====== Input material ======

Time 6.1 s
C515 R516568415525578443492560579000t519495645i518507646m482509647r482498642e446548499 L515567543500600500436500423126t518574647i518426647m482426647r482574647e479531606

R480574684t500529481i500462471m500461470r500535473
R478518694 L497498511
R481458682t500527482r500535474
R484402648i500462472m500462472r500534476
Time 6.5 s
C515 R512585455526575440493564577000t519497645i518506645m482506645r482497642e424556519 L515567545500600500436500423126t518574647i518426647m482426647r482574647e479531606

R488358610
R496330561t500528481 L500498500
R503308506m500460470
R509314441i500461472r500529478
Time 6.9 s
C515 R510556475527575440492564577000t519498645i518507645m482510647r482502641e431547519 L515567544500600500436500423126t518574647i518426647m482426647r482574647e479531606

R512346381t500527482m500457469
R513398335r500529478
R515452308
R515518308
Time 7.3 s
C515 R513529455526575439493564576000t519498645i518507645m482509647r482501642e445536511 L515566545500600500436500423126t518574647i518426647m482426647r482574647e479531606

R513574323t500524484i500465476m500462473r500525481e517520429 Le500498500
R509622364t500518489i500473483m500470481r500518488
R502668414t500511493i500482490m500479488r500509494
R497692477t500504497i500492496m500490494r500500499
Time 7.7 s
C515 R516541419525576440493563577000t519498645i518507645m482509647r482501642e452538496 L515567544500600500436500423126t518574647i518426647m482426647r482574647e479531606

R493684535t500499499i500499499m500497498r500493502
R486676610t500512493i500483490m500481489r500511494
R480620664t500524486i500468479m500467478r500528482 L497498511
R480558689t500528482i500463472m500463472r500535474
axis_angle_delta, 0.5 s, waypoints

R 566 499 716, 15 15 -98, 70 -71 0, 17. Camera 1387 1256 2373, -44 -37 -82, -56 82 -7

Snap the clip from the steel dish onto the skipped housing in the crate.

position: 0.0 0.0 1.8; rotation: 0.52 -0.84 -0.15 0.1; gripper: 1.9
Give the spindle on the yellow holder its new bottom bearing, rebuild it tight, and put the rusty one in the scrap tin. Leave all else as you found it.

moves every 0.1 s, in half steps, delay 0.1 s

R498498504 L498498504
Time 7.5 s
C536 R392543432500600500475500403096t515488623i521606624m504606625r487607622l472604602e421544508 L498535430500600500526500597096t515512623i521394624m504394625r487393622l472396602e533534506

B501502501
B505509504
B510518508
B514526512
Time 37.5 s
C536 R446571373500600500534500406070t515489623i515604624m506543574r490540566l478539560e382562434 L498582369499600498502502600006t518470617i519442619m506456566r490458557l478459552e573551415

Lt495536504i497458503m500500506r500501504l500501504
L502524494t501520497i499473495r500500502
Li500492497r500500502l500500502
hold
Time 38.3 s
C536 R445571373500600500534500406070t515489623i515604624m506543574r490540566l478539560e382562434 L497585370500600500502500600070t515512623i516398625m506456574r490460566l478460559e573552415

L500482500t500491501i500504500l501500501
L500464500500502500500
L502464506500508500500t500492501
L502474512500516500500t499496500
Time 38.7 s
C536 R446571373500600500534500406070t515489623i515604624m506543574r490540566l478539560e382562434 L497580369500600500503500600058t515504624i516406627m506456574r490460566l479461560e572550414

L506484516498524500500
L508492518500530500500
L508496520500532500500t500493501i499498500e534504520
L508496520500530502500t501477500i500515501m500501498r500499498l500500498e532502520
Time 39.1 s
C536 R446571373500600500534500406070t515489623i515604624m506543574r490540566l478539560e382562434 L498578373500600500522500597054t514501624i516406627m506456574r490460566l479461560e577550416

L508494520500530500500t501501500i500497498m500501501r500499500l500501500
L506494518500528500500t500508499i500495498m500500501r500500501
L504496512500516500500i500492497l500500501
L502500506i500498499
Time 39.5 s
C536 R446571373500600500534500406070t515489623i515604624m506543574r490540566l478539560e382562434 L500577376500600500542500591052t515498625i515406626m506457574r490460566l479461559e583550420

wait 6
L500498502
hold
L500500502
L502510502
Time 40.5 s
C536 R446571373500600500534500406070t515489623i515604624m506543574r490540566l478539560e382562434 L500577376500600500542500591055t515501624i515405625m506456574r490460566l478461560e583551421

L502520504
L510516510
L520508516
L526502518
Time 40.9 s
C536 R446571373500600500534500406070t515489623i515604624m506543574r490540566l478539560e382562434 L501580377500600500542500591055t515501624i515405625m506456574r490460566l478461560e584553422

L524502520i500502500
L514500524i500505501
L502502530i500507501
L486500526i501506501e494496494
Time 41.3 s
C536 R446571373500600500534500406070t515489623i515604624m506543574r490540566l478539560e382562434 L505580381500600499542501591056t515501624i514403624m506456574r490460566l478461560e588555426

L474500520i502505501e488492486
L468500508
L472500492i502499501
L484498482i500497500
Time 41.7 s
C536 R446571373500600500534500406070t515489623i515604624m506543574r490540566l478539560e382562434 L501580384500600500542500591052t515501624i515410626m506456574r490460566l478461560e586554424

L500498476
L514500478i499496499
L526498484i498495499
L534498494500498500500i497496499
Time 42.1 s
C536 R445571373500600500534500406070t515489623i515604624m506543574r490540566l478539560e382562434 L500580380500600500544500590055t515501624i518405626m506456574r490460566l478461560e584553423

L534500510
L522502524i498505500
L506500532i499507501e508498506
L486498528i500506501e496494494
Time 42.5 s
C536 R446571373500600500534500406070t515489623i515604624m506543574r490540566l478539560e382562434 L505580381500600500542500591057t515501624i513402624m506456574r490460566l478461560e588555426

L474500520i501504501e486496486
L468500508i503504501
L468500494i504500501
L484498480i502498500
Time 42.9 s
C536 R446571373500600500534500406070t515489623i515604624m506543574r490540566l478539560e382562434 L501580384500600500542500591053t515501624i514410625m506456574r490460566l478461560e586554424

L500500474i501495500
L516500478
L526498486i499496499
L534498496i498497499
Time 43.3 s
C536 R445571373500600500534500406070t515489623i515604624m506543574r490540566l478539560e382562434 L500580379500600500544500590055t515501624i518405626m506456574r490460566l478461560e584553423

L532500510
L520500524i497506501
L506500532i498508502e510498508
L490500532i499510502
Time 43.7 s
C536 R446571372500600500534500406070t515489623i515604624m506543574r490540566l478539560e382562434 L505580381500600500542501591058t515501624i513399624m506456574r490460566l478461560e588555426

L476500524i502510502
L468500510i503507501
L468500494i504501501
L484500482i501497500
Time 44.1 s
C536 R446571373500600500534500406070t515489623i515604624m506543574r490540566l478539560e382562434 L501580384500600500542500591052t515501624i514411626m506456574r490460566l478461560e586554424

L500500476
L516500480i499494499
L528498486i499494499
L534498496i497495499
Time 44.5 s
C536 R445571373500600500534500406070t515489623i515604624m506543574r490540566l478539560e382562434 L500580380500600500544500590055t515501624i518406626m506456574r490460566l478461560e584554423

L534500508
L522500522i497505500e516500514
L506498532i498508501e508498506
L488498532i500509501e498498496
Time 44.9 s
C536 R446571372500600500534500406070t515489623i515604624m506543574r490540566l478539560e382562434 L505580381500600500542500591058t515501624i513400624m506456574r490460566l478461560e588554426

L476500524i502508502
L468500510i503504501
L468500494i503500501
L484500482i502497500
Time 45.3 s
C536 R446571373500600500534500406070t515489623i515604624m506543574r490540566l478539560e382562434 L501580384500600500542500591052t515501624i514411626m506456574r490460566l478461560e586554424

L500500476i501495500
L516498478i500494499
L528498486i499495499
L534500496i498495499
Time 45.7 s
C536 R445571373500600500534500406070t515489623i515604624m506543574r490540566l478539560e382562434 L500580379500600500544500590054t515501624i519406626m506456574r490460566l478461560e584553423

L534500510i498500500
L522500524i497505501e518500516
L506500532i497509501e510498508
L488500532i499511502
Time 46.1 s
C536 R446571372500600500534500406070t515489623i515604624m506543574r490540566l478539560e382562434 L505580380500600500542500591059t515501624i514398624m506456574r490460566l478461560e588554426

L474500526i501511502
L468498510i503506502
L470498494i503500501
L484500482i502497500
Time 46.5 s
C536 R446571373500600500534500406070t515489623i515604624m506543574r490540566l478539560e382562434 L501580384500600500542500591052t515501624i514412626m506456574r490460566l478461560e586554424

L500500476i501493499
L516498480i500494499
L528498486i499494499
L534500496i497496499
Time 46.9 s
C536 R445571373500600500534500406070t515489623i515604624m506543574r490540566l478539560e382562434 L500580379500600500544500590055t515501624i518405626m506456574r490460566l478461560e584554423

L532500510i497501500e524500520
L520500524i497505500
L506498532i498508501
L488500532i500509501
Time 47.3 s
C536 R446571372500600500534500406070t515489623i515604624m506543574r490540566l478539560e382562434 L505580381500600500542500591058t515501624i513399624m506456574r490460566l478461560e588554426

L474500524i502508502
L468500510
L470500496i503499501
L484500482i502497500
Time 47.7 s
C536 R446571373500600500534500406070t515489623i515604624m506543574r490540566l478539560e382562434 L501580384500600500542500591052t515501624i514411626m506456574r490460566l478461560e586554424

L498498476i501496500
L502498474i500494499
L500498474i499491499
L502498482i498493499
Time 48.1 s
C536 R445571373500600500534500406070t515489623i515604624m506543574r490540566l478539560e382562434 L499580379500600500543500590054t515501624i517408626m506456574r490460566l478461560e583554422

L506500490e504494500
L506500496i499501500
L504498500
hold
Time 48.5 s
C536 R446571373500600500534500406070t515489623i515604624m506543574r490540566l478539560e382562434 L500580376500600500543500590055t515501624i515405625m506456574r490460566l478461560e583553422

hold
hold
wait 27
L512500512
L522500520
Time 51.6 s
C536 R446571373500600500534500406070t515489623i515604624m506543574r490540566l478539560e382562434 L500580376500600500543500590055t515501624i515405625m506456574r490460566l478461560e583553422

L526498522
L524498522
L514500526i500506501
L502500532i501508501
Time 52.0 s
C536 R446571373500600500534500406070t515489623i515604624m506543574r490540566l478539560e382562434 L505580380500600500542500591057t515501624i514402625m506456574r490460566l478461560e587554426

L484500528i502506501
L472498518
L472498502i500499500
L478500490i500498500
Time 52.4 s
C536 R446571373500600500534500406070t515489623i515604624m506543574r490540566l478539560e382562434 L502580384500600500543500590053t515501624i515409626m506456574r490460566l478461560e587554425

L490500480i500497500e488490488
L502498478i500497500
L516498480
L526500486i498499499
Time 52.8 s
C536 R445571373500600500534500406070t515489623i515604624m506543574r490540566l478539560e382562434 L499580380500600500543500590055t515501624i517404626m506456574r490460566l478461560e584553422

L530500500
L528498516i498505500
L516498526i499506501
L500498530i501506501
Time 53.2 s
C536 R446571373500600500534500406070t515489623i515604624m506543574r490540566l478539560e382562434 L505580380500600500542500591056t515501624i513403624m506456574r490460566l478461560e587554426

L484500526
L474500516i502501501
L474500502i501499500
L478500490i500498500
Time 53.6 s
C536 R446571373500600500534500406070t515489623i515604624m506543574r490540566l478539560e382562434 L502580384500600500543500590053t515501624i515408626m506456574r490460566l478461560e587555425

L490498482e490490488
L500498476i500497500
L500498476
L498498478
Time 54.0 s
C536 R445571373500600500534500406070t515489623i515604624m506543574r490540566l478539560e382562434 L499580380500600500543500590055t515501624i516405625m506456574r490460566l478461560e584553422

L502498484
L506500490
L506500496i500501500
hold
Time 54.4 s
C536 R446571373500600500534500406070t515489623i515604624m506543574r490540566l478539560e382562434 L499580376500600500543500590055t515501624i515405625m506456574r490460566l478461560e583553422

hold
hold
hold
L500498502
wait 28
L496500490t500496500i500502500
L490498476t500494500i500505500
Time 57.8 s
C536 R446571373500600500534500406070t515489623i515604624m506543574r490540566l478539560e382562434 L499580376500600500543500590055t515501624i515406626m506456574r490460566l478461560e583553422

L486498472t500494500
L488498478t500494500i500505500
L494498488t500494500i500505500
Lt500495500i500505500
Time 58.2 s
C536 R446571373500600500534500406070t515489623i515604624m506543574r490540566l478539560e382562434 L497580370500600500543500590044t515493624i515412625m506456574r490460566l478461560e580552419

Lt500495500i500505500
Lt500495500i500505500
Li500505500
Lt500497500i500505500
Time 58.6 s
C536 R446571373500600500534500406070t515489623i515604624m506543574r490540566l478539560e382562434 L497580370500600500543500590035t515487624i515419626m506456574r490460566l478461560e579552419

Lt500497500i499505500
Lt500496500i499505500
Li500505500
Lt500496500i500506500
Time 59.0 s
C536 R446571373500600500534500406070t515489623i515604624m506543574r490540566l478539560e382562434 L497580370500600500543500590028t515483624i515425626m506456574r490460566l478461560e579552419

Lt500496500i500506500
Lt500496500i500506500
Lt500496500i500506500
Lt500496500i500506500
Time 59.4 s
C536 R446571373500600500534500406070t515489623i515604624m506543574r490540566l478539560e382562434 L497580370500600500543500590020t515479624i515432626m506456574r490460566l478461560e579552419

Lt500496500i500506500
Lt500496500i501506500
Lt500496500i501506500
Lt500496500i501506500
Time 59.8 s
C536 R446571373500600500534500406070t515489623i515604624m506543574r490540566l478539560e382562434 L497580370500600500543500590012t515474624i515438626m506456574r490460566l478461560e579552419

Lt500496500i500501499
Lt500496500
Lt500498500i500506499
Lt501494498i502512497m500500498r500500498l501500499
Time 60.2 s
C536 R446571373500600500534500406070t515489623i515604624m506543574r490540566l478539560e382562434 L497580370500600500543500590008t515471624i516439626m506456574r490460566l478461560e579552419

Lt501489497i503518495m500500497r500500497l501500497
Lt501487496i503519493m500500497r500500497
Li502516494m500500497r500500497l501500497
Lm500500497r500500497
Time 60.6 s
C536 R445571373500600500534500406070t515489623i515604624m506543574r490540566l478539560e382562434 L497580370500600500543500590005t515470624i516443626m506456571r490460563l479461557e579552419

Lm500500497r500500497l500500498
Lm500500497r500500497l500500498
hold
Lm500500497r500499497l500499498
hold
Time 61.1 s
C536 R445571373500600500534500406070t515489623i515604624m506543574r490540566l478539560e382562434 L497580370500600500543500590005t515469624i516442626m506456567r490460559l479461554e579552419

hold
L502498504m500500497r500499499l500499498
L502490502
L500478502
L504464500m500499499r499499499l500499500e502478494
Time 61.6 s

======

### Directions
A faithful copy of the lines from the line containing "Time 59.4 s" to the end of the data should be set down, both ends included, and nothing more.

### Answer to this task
Time 59.4 s
C536 R446571373500600500534500406070t515489623i515604624m506543574r490540566l478539560e382562434 L497580370500600500543500590020t515479624i515432626m506456574r490460566l478461560e579552419

Lt500496500i500506500
Lt500496500i501506500
Lt500496500i501506500
Lt500496500i501506500
Time 59.8 s
C536 R446571373500600500534500406070t515489623i515604624m506543574r490540566l478539560e382562434 L497580370500600500543500590012t515474624i515438626m506456574r490460566l478461560e579552419

Lt500496500i500501499
Lt500496500
Lt500498500i500506499
Lt501494498i502512497m500500498r500500498l501500499
Time 60.2 s
C536 R446571373500600500534500406070t515489623i515604624m506543574r490540566l478539560e382562434 L497580370500600500543500590008t515471624i516439626m506456574r490460566l478461560e579552419

Lt501489497i503518495m500500497r500500497l501500497
Lt501487496i503519493m500500497r500500497
Li502516494m500500497r500500497l501500497
Lm500500497r500500497
Time 60.6 s
C536 R445571373500600500534500406070t515489623i515604624m506543574r490540566l478539560e382562434 L497580370500600500543500590005t515470624i516443626m506456571r490460563l479461557e579552419

Lm500500497r500500497l500500498
Lm500500497r500500497l500500498
hold
Lm500500497r500499497l500499498
hold
Time 61.1 s
C536 R445571373500600500534500406070t515489623i515604624m506543574r490540566l478539560e382562434 L497580370500600500543500590005t515469624i516442626m506456567r490460559l479461554e579552419

hold
L502498504m500500497r500499499l500499498
L502490502
L500478502
L504464500m500499499r499499499l500499500e502478494
Time 61.6 s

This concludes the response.